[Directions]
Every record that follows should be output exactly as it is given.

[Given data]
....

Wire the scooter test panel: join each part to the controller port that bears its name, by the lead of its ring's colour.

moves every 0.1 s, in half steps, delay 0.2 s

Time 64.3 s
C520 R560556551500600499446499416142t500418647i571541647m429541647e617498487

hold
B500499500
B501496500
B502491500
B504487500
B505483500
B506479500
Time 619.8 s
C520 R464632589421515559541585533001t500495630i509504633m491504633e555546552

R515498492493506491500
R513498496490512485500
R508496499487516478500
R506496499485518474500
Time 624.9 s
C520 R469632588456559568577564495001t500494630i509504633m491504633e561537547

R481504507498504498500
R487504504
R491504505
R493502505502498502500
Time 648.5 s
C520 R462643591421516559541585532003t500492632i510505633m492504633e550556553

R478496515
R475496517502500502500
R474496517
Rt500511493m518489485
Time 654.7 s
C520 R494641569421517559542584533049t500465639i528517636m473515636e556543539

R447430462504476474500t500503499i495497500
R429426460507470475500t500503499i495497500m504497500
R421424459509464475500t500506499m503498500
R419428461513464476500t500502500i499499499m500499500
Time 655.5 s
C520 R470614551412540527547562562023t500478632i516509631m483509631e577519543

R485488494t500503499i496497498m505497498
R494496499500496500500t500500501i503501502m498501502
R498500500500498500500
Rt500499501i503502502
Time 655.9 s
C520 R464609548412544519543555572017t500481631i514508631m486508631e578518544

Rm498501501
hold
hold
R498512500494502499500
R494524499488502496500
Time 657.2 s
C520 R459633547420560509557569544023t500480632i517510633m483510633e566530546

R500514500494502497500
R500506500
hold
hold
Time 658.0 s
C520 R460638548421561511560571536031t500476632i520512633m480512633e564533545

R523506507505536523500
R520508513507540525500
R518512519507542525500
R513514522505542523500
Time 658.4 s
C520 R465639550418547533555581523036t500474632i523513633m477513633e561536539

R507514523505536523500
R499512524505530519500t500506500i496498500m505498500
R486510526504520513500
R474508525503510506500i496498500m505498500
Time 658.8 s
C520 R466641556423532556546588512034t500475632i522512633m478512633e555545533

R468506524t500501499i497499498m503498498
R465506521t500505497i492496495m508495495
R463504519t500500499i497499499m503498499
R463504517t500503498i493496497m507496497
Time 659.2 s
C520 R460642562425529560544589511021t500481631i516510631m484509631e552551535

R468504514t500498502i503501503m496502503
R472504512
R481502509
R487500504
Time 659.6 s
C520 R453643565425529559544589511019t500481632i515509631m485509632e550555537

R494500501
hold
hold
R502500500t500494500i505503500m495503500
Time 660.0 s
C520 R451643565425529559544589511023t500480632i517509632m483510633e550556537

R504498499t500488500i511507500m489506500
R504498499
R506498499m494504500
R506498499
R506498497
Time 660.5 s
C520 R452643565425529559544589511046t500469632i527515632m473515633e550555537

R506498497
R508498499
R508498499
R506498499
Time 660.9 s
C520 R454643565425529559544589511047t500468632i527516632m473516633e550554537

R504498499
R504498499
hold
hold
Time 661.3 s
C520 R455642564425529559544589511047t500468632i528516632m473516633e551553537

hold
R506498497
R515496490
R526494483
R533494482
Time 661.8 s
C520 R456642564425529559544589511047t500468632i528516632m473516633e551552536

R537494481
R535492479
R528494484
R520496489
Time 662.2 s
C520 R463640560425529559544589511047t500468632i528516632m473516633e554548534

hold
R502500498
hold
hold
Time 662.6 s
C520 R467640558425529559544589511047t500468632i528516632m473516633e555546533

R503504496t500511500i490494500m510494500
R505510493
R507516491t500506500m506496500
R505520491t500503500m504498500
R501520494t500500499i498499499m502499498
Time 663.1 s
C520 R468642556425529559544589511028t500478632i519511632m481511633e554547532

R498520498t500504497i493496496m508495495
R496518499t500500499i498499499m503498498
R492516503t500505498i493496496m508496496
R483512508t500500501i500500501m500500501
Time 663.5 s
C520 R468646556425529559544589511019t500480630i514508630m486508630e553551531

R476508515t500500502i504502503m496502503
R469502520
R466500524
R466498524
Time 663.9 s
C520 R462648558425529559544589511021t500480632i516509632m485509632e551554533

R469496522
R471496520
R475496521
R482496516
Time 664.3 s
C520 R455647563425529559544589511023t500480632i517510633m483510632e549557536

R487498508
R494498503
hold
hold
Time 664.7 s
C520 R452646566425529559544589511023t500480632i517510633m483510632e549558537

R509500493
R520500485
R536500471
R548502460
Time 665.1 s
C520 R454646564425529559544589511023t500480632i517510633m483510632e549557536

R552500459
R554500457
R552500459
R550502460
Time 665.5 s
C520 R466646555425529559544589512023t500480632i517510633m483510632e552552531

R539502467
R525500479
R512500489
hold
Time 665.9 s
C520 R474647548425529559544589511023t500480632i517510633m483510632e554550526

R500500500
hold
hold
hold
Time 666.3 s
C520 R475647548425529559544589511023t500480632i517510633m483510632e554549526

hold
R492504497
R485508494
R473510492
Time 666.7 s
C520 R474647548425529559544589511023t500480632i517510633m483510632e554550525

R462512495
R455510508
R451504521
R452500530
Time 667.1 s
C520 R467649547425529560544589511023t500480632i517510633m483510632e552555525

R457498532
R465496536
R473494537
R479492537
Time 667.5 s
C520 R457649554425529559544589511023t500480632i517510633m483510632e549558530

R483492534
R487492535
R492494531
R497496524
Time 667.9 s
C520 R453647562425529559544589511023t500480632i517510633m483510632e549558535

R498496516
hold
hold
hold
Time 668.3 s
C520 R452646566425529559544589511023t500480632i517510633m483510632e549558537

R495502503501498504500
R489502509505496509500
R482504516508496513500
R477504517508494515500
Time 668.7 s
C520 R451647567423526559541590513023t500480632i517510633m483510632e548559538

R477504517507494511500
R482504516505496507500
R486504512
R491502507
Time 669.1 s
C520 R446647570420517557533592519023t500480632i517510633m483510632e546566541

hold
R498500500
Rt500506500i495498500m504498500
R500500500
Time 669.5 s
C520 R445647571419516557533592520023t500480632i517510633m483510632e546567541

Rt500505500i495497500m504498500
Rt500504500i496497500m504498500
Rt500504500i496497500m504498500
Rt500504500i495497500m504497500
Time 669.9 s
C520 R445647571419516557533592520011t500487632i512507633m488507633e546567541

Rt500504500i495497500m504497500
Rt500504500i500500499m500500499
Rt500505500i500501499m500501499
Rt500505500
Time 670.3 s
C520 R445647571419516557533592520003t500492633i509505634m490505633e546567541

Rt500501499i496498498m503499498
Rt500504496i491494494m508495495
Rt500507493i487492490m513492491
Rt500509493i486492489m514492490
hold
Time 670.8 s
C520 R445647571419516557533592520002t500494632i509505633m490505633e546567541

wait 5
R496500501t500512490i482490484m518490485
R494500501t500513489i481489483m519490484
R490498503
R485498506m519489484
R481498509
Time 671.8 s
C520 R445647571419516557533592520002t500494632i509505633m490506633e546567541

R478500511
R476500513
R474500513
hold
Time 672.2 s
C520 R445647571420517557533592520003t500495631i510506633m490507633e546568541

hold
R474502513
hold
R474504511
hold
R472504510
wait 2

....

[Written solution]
Wire the scooter test panel: join each part to the controller port that bears its name, by the lead of its ring's colour.

moves every 0.1 s, in half steps, delay 0.2 s

Time 64.3 s
C520 R560556551500600499446499416142t500418647i571541647m429541647e617498487

hold
B500499500
B501496500
B502491500
B504487500
B505483500
B506479500
Time 619.8 s
C520 R464632589421515559541585533001t500495630i509504633m491504633e555546552

R515498492493506491500
R513498496490512485500
R508496499487516478500
R506496499485518474500
Time 624.9 s
C520 R469632588456559568577564495001t500494630i509504633m491504633e561537547

R481504507498504498500
R487504504
R491504505
R493502505502498502500
Time 648.5 s
C520 R462643591421516559541585532003t500492632i510505633m492504633e550556553

R478496515
R475496517502500502500
R474496517
Rt500511493m518489485
Time 654.7 s
C520 R494641569421517559542584533049t500465639i528517636m473515636e556543539

R447430462504476474500t500503499i495497500
R429426460507470475500t500503499i495497500m504497500
R421424459509464475500t500506499m503498500
R419428461513464476500t500502500i499499499m500499500
Time 655.5 s
C520 R470614551412540527547562562023t500478632i516509631m483509631e577519543

R485488494t500503499i496497498m505497498
R494496499500496500500t500500501i503501502m498501502
R498500500500498500500
Rt500499501i503502502
Time 655.9 s
C520 R464609548412544519543555572017t500481631i514508631m486508631e578518544

Rm498501501
hold
hold
R498512500494502499500
R494524499488502496500
Time 657.2 s
C520 R459633547420560509557569544023t500480632i517510633m483510633e566530546

R500514500494502497500
R500506500
hold
hold
Time 658.0 s
C520 R460638548421561511560571536031t500476632i520512633m480512633e564533545

R523506507505536523500
R520508513507540525500
R518512519507542525500
R513514522505542523500
Time 658.4 s
C520 R465639550418547533555581523036t500474632i523513633m477513633e561536539

R507514523505536523500
R499512524505530519500t500506500i496498500m505498500
R486510526504520513500
R474508525503510506500i496498500m505498500
Time 658.8 s
C520 R466641556423532556546588512034t500475632i522512633m478512633e555545533

R468506524t500501499i497499498m503498498
R465506521t500505497i492496495m508495495
R463504519t500500499i497499499m503498499
R463504517t500503498i493496497m507496497
Time 659.2 s
C520 R460642562425529560544589511021t500481631i516510631m484509631e552551535

R468504514t500498502i503501503m496502503
R472504512
R481502509
R487500504
Time 659.6 s
C520 R453643565425529559544589511019t500481632i515509631m485509632e550555537

R494500501
hold
hold
R502500500t500494500i505503500m495503500
Time 660.0 s
C520 R451643565425529559544589511023t500480632i517509632m483510633e550556537

R504498499t500488500i511507500m489506500
R504498499
R506498499m494504500
R506498499
R506498497
Time 660.5 s
C520 R452643565425529559544589511046t500469632i527515632m473515633e550555537

R506498497
R508498499
R508498499
R506498499
Time 660.9 s
C520 R454643565425529559544589511047t500468632i527516632m473516633e550554537

R504498499
R504498499
hold
hold
Time 661.3 s
C520 R455642564425529559544589511047t500468632i528516632m473516633e551553537

hold
R506498497
R515496490
R526494483
R533494482
Time 661.8 s
C520 R456642564425529559544589511047t500468632i528516632m473516633e551552536

R537494481
R535492479
R528494484
R520496489
Time 662.2 s
C520 R463640560425529559544589511047t500468632i528516632m473516633e554548534

hold
R502500498
hold
hold
Time 662.6 s
C520 R467640558425529559544589511047t500468632i528516632m473516633e555546533

R503504496t500511500i490494500m510494500
R505510493
R507516491t500506500m506496500
R505520491t500503500m504498500
R501520494t500500499i498499499m502499498
Time 663.1 s
C520 R468642556425529559544589511028t500478632i519511632m481511633e554547532

R498520498t500504497i493496496m508495495
R496518499t500500499i498499499m503498498
R492516503t500505498i493496496m508496496
R483512508t500500501i500500501m500500501
Time 663.5 s
C520 R468646556425529559544589511019t500480630i514508630m486508630e553551531

R476508515t500500502i504502503m496502503
R469502520
R466500524
R466498524
Time 663.9 s
C520 R462648558425529559544589511021t500480632i516509632m485509632e551554533

R469496522
R471496520
R475496521
R482496516
Time 664.3 s
C520 R455647563425529559544589511023t500480632i517510633m483510632e549557536

R487498508
R494498503
hold
hold
Time 664.7 s
C520 R452646566425529559544589511023t500480632i517510633m483510632e549558537

R509500493
R520500485
R536500471
R548502460
Time 665.1 s
C520 R454646564425529559544589511023t500480632i517510633m483510632e549557536

R552500459
R554500457
R552500459
R550502460
Time 665.5 s
C520 R466646555425529559544589512023t500480632i517510633m483510632e552552531

R539502467
R525500479
R512500489
hold
Time 665.9 s
C520 R474647548425529559544589511023t500480632i517510633m483510632e554550526

R500500500
hold
hold
hold
Time 666.3 s
C520 R475647548425529559544589511023t500480632i517510633m483510632e554549526

hold
R492504497
R485508494
R473510492
Time 666.7 s
C520 R474647548425529559544589511023t500480632i517510633m483510632e554550525

R462512495
R455510508
R451504521
R452500530
Time 667.1 s
C520 R467649547425529560544589511023t500480632i517510633m483510632e552555525

R457498532
R465496536
R473494537
R479492537
Time 667.5 s
C520 R457649554425529559544589511023t500480632i517510633m483510632e549558530

R483492534
R487492535
R492494531
R497496524
Time 667.9 s
C520 R453647562425529559544589511023t500480632i517510633m483510632e549558535

R498496516
hold
hold
hold
Time 668.3 s
C520 R452646566425529559544589511023t500480632i517510633m483510632e549558537

R495502503501498504500
R489502509505496509500
R482504516508496513500
R477504517508494515500
Time 668.7 s
C520 R451647567423526559541590513023t500480632i517510633m483510632e548559538

R477504517507494511500
R482504516505496507500
R486504512
R491502507
Time 669.1 s
C520 R446647570420517557533592519023t500480632i517510633m483510632e546566541

hold
R498500500
Rt500506500i495498500m504498500
R500500500
Time 669.5 s
C520 R445647571419516557533592520023t500480632i517510633m483510632e546567541

Rt500505500i495497500m504498500
Rt500504500i496497500m504498500
Rt500504500i496497500m504498500
Rt500504500i495497500m504497500
Time 669.9 s
C520 R445647571419516557533592520011t500487632i512507633m488507633e546567541

Rt500504500i495497500m504497500
Rt500504500i500500499m500500499
Rt500505500i500501499m500501499
Rt500505500
Time 670.3 s
C520 R445647571419516557533592520003t500492633i509505634m490505633e546567541

Rt500501499i496498498m503499498
Rt500504496i491494494m508495495
Rt500507493i487492490m513492491
Rt500509493i486492489m514492490
hold
Time 670.8 s
C520 R445647571419516557533592520002t500494632i509505633m490505633e546567541

wait 5
R496500501t500512490i482490484m518490485
R494500501t500513489i481489483m519490484
R490498503
R485498506m519489484
R481498509
Time 671.8 s
C520 R445647571419516557533592520002t500494632i509505633m490506633e546567541

R478500511
R476500513
R474500513
hold
Time 672.2 s
C520 R445647571420517557533592520003t500495631i510506633m490507633e546568541

hold
R474502513
hold
R474504511
hold
R472504510
wait 2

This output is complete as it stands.